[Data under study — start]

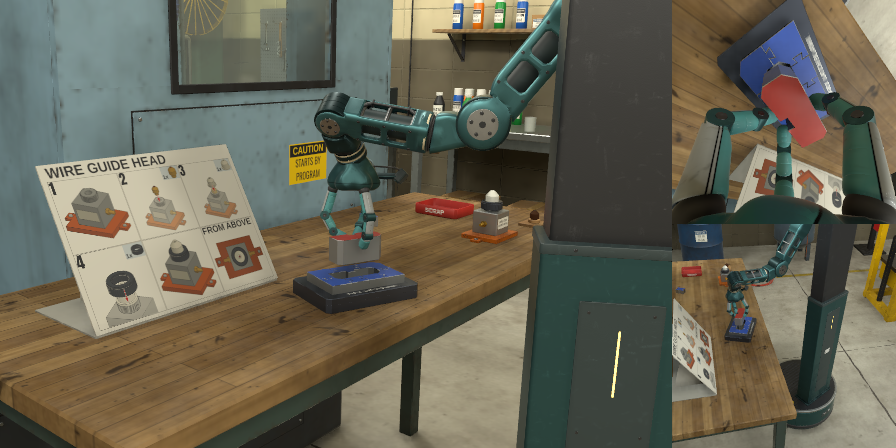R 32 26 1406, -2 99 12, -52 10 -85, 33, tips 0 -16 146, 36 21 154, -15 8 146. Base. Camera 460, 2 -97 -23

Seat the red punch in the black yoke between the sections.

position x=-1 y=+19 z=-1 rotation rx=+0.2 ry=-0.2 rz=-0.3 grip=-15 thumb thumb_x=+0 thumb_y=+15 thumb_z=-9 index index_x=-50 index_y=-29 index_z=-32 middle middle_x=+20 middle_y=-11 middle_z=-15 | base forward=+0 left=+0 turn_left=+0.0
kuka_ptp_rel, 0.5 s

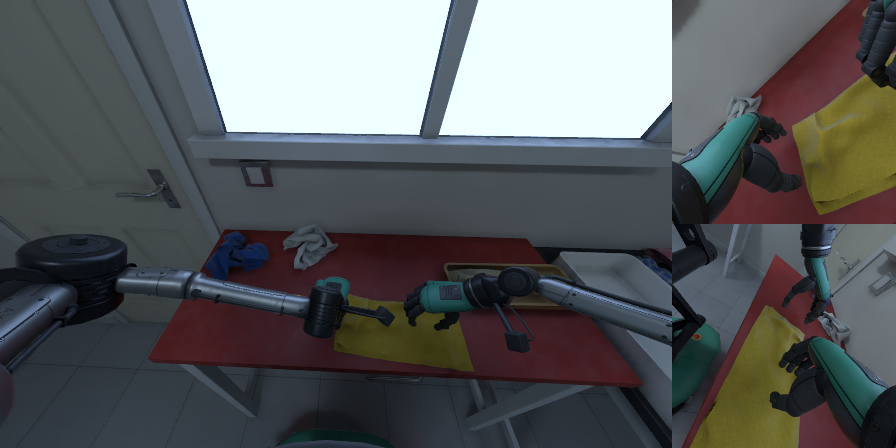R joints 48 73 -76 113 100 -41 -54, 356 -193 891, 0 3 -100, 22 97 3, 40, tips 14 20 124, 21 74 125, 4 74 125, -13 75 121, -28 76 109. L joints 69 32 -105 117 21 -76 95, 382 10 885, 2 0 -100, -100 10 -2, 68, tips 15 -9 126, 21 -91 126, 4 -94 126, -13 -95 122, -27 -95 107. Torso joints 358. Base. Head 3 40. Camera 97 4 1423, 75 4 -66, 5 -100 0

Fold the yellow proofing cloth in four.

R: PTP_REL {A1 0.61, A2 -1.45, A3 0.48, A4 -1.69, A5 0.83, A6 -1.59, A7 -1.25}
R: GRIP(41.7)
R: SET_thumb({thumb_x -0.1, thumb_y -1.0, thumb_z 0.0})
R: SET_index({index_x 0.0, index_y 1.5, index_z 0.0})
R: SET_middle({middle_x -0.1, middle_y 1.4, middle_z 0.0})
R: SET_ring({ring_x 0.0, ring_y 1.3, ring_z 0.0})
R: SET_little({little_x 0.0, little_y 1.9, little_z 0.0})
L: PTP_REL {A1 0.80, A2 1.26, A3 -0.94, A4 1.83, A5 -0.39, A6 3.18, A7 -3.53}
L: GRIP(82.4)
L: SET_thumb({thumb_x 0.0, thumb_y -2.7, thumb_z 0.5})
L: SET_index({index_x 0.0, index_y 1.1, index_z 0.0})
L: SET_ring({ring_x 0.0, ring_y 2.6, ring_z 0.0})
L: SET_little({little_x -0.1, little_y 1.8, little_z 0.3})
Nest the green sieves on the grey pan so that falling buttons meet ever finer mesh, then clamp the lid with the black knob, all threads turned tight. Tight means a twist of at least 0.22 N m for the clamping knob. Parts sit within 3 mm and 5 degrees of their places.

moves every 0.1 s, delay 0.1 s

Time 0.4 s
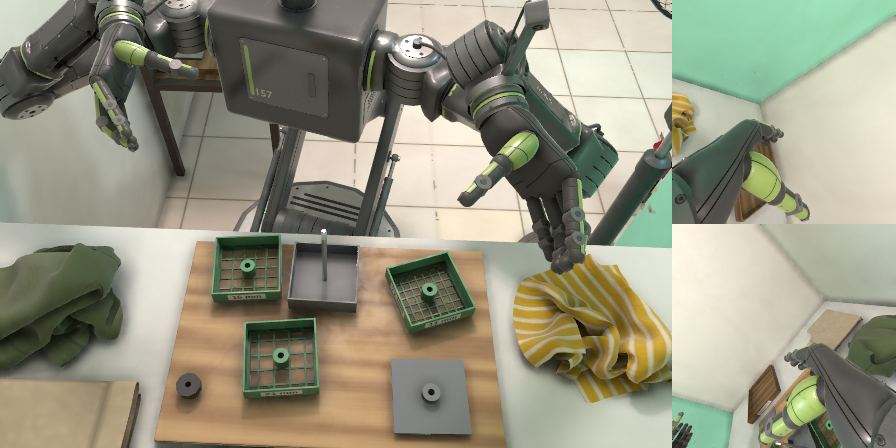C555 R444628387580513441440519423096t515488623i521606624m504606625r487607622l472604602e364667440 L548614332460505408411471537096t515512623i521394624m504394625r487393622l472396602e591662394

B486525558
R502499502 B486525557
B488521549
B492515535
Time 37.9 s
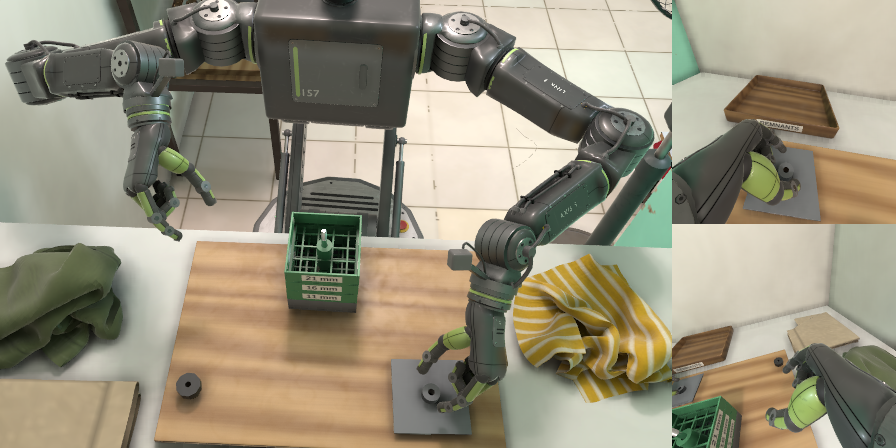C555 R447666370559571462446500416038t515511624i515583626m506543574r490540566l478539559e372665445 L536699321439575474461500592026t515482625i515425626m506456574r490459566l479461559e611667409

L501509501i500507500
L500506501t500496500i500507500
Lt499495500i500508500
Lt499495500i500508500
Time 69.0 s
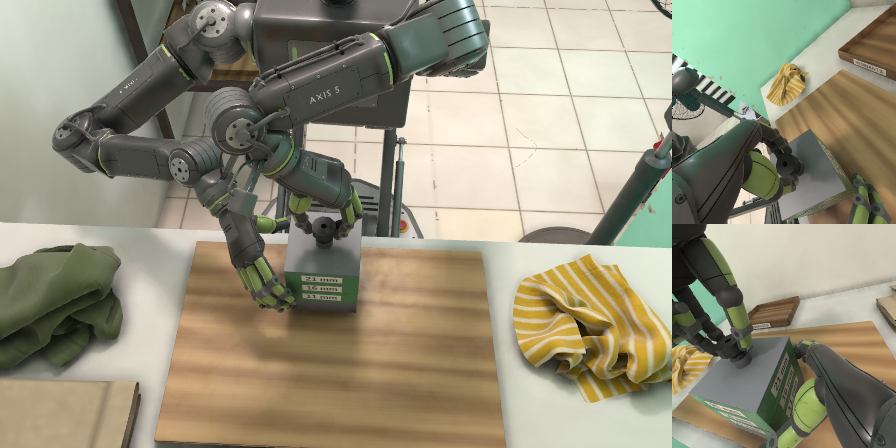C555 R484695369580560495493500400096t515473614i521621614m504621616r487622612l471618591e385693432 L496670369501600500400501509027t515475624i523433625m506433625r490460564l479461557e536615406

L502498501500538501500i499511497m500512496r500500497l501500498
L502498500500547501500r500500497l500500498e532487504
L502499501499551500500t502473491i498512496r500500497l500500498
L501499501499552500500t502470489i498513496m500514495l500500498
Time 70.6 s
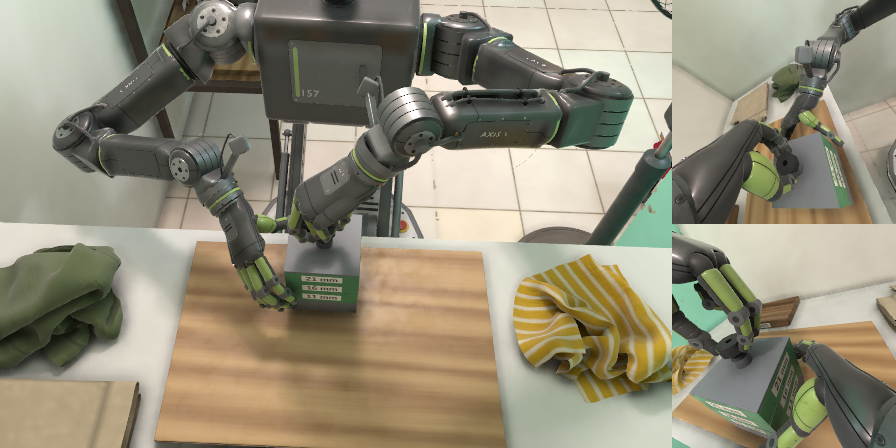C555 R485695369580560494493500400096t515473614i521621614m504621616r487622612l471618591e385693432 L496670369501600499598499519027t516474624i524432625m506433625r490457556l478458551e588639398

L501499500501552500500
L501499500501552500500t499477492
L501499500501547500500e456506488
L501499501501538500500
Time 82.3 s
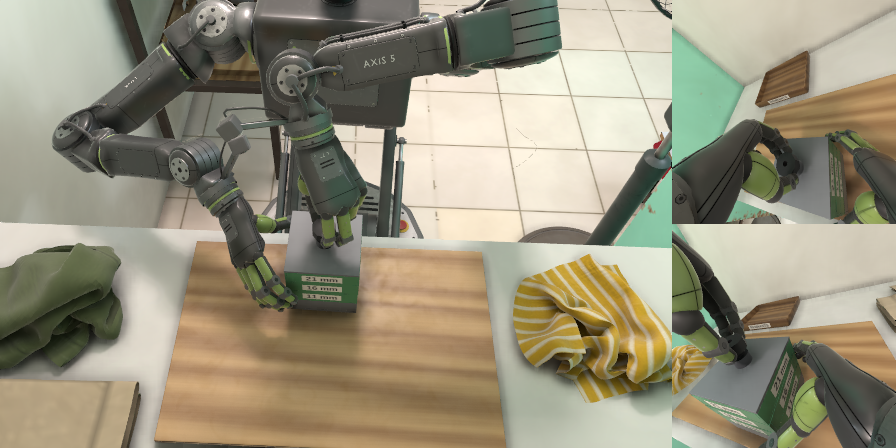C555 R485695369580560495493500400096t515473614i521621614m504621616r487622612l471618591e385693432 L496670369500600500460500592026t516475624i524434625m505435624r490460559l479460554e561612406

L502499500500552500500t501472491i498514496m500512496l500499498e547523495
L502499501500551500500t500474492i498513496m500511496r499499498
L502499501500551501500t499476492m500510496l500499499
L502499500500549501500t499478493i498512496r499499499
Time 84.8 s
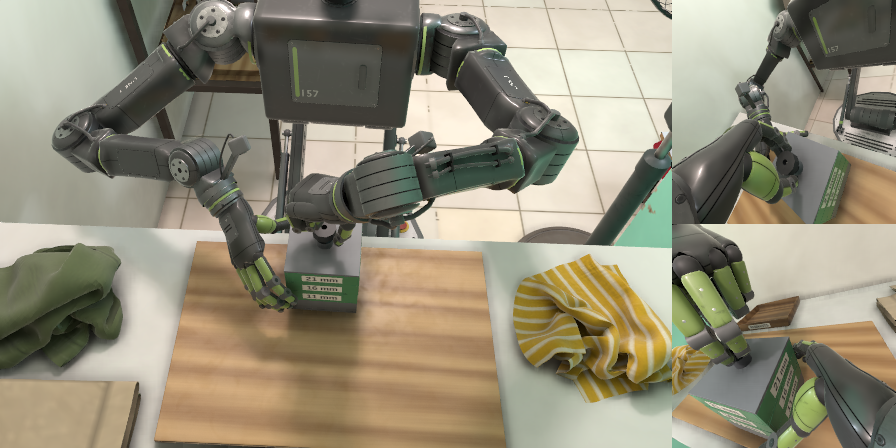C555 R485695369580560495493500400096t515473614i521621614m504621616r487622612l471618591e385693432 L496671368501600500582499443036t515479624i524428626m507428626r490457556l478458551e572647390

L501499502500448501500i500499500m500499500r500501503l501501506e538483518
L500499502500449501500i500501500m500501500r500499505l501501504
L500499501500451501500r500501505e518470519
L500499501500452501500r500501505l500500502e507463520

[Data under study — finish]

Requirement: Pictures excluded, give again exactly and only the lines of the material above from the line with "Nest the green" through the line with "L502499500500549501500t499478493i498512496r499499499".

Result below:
Nest the green sieves on the grey pan so that falling buttons meet ever finer mesh, then clamp the lid with the black knob, all threads turned tight. Tight means a twist of at least 0.22 N m for the clamping knob. Parts sit within 3 mm and 5 degrees of their places.

moves every 0.1 s, delay 0.1 s

Time 0.4 s
C555 R444628387580513441440519423096t515488623i521606624m504606625r487607622l472604602e364667440 L548614332460505408411471537096t515512623i521394624m504394625r487393622l472396602e591662394

B486525558
R502499502 B486525557
B488521549
B492515535
Time 37.9 s
C555 R447666370559571462446500416038t515511624i515583626m506543574r490540566l478539559e372665445 L536699321439575474461500592026t515482625i515425626m506456574r490459566l479461559e611667409

L501509501i500507500
L500506501t500496500i500507500
Lt499495500i500508500
Lt499495500i500508500
Time 69.0 s
C555 R484695369580560495493500400096t515473614i521621614m504621616r487622612l471618591e385693432 L496670369501600500400501509027t515475624i523433625m506433625r490460564l479461557e536615406

L502498501500538501500i499511497m500512496r500500497l501500498
L502498500500547501500r500500497l500500498e532487504
L502499501499551500500t502473491i498512496r500500497l500500498
L501499501499552500500t502470489i498513496m500514495l500500498
Time 70.6 s
C555 R485695369580560494493500400096t515473614i521621614m504621616r487622612l471618591e385693432 L496670369501600499598499519027t516474624i524432625m506433625r490457556l478458551e588639398

L501499500501552500500
L501499500501552500500t499477492
L501499500501547500500e456506488
L501499501501538500500
Time 82.3 s
C555 R485695369580560495493500400096t515473614i521621614m504621616r487622612l471618591e385693432 L496670369500600500460500592026t516475624i524434625m505435624r490460559l479460554e561612406

L502499500500552500500t501472491i498514496m500512496l500499498e547523495
L502499501500551500500t500474492i498513496m500511496r499499498
L502499501500551501500t499476492m500510496l500499499
L502499500500549501500t499478493i498512496r499499499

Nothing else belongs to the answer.